Iatrogenesis, inflammation and organ injury: insights from a murine model

In the preceding issue of Critical Care, O'Mahony and colleagues [1], from the University of Washington, describe an elegant series of studies that probe the capacity of two relatively trivial insults to synergize to produce remote organ injury. The first of these insults is microbial (intraperitoneal challenge with lipopolysaccharide) and the second is iatrogenic (mechanical ventilation at a conventional tidal volume). Their observations echo those of others [2, 3], namely that the synergistic interaction of two subclinical insults can result in clinically important organ injury that is much more severe than might be predicted on the basis of either of the two component insults. This observation – colloquially termed the 'two-hit hypothesis' of multiple organ failure – represents an important refinement in our understanding of the way in which activation of innate immunity can produce the phenotypic alterations of critical illness. In study conducted by O'Mahony and colleagues, pulmonary exposure to endotoxin was without significant sequelae and mechanical ventilation alone had only a minimal impact in evoking an inflammatory response in the lung. However, the same mode of mechanical ventilation, applied to a lung that had previously been exposed to endotoxin, evoked a striking increase in lung chemokine production and release of interleukin-6, an increase in circulating levels of tumour necrosis factor (TNF), and histological evidence of renal and hepatic injury, even in the absence of significant local pulmonary injury.

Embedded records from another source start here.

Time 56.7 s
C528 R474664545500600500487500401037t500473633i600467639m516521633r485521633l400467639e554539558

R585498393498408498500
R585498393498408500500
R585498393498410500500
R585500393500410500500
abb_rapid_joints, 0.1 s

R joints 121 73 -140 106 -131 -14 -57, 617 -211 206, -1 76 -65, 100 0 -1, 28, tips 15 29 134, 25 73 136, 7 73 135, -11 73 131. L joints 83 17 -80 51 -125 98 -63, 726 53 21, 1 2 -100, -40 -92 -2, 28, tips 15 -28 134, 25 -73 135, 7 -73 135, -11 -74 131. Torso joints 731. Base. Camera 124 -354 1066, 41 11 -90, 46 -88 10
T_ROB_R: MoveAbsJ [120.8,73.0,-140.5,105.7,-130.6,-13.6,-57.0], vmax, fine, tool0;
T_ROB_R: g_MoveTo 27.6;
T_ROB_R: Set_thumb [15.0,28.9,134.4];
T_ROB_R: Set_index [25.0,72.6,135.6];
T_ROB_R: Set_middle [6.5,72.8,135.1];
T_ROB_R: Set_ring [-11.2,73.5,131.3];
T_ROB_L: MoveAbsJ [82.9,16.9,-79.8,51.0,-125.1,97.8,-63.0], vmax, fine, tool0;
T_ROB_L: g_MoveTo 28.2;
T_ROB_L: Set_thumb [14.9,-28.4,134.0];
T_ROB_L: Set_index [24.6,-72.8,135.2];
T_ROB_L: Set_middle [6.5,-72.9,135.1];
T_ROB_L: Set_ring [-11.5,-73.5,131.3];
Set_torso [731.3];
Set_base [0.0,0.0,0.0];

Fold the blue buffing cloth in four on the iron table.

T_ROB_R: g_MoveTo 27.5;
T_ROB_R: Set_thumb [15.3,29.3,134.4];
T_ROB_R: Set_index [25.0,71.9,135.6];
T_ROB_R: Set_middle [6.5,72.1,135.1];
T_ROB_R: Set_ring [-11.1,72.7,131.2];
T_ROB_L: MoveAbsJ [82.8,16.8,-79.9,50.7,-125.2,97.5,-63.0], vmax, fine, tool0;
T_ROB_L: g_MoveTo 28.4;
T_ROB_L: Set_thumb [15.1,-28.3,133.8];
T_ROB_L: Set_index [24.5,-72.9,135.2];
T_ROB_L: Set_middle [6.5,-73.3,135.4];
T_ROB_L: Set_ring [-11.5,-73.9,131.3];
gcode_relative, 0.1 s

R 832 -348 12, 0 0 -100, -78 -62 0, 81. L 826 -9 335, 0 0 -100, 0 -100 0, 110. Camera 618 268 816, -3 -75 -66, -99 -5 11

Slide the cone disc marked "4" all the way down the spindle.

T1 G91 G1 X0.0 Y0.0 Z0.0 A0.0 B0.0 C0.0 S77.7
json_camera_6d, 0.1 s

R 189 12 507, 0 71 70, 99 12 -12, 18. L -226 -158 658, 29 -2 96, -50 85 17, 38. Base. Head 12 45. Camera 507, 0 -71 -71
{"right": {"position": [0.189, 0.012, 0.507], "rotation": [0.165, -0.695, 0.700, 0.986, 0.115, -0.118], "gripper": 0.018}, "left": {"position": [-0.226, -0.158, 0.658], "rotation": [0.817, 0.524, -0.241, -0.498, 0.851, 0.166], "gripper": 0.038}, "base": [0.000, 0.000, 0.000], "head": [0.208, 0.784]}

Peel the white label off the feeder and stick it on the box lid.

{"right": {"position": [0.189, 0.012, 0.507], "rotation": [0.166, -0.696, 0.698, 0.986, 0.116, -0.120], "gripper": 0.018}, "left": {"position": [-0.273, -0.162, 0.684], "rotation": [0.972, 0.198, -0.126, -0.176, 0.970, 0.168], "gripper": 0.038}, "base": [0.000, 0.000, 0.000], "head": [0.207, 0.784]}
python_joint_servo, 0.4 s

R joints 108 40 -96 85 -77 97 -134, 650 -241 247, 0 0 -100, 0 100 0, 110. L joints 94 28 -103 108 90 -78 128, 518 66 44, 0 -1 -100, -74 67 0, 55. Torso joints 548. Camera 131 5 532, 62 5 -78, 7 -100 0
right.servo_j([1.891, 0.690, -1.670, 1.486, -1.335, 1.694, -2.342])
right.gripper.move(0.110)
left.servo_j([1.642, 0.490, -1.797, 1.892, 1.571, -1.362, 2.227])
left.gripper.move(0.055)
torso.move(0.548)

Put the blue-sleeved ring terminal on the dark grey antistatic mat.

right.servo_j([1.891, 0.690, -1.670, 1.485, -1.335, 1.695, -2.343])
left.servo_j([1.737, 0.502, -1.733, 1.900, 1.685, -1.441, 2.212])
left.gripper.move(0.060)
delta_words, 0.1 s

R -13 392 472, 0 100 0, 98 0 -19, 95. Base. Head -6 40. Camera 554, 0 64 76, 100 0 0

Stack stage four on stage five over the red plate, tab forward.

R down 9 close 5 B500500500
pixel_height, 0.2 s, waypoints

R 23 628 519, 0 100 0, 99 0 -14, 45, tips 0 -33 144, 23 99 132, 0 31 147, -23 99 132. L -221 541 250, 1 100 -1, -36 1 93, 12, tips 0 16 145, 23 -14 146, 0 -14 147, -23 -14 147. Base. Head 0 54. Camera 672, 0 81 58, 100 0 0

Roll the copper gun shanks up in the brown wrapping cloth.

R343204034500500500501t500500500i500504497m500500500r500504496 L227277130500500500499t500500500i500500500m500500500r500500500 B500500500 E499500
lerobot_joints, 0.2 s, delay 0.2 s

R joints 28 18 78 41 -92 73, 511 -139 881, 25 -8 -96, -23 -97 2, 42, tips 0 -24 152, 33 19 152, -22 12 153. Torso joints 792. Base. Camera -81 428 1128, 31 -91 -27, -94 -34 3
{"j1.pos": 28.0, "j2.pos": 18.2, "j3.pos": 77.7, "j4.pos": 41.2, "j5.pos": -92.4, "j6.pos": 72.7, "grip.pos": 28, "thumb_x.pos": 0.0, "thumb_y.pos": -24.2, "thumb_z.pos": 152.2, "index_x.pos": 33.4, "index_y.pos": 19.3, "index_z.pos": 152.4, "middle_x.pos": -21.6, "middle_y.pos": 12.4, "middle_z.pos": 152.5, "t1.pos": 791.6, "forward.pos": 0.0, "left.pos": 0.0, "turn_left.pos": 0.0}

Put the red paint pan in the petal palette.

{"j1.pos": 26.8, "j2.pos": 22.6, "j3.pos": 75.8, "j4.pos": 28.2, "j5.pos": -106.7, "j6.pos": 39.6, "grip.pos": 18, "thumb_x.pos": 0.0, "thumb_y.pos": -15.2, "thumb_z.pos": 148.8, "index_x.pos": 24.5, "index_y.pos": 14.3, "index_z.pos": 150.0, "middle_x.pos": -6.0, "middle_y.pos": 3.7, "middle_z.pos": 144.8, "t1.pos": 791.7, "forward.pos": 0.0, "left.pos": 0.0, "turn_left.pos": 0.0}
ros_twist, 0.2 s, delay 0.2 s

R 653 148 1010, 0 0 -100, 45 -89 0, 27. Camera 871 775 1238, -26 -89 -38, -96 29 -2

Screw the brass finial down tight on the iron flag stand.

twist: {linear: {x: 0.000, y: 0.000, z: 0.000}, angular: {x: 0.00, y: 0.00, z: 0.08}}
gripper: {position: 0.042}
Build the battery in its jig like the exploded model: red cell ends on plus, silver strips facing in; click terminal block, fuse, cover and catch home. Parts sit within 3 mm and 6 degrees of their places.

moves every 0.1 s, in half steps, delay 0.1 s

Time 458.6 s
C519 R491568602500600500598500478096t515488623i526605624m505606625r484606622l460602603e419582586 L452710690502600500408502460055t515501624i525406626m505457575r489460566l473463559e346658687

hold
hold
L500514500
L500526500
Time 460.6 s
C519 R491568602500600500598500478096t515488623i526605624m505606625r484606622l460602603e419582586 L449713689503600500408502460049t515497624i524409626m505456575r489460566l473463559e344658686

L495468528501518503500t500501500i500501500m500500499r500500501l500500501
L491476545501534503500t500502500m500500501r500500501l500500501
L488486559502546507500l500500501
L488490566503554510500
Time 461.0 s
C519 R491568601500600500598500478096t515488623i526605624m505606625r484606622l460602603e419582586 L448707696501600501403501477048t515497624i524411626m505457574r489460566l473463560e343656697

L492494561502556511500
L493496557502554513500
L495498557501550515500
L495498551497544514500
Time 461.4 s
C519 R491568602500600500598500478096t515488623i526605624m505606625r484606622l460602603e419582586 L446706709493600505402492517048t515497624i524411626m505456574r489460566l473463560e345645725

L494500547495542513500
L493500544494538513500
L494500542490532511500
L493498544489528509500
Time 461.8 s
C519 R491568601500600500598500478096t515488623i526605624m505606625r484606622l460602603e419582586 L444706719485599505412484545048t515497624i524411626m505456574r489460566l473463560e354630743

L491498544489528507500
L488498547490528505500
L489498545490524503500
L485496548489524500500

The mechanism of remote organ injury in this model is unknown; its unravelling promises to provide important new insights into the mechanisms of acute organ injury. The authors did not measure blood pressure, and acknowledge that it is possible that renal and hepatic hypoperfusion are responsible for the injury documented, although the histological features were not characteristic of ischaemic injury. Others have documented a role for the proapoptotic molecule soluble Fas ligand (sFasL) in remote organ injury associated with injurious strategies of mechanical ventilation in an animal model of acid-induced acute lung injury [4]. Although evidence of apoptosis was not detected in the study conducted by O'Mahony and colleagues, absence of the markers evaluated (cleaved caspase-3 and sFasL) does not entirely exclude the possibility that increased rates of apoptosis occur in this model. Indeed, TNF bears many similarities to sFasL, each engaging a receptor of the CD95 family of death receptors (TNFR1 and Fas, respectively), which are responsible for initiating apoptosis in response to signals from the environment [5]. Priming for an exaggerated procoagulant response, for altered microvascular reactivity, or for mitochondrial dysfunction all represent hypothetical mechanisms that are consistent with prevalent views on the pathogenesis of acute organ injury in sepsis [6–8].

However, study of the cellular mechanisms of altered responsiveness to sequential insults is also revealing that cellular pathways leading to inflammatory gene expression can become altered or reprogrammed. Powers and her colleagues [9], for example, recently reported that oxidant species generated during haemorrhagic shock stimulate the translocation of Toll-like receptor 4 to lipid rafts in the membrane of macrophages, and so render the cell more responsive to subsequent stimulation by lipopolysaccharide. Also, multiple lines of evidence show that complement activation or a variety of inflammatory stimuli can prime neutrophils for an augmented respiratory burst in response to microbial products such as zymosan or fMLP (formyl-met-leu-phe) [10]. The critical concept here is that one acute injurious insult can modify the cellular response to a second insult, and so either amplify or attenuate that cellular response. Critical illness can readily be conceptualized as a process of repetitive acute insults, starting, for example, with an acute life-threatening insult such as multiple trauma and haemorrhagic shock. It then evolves in response to a series of sequential and poorly understood insults including massive fluid resuscitation, mechanical ventilation, vasoactive therapy and nosocomial infection, and the ecological derangements induced by broad-spectrum antibiotic therapy.

Clearly, the work reported by O'Mahony and coworkers [1] is at best a crude approximation of this complex clinical process; acute illness cannot be reliably replicated with a single animal model [11]. Rather a model provides an investigator with an opportunity to probe one discrete dimension of a complex state, and so to gain mechanistic insights that are only poorly perceptible through the cacophony of interventions and responses that are present during the course of critical illness. However, it is intriguing that the pattern of acute renal and hepatic injury seen in the sequential hit model used by O'Mahony and coworkers reflects the pattern of organ dysfunction seen in the landmark ARDSNet study, attenuated by the use of a low tidal volume ventilatory strategy [12]. We look forward to the mechanistic insights that their ongoing studies promise to provide.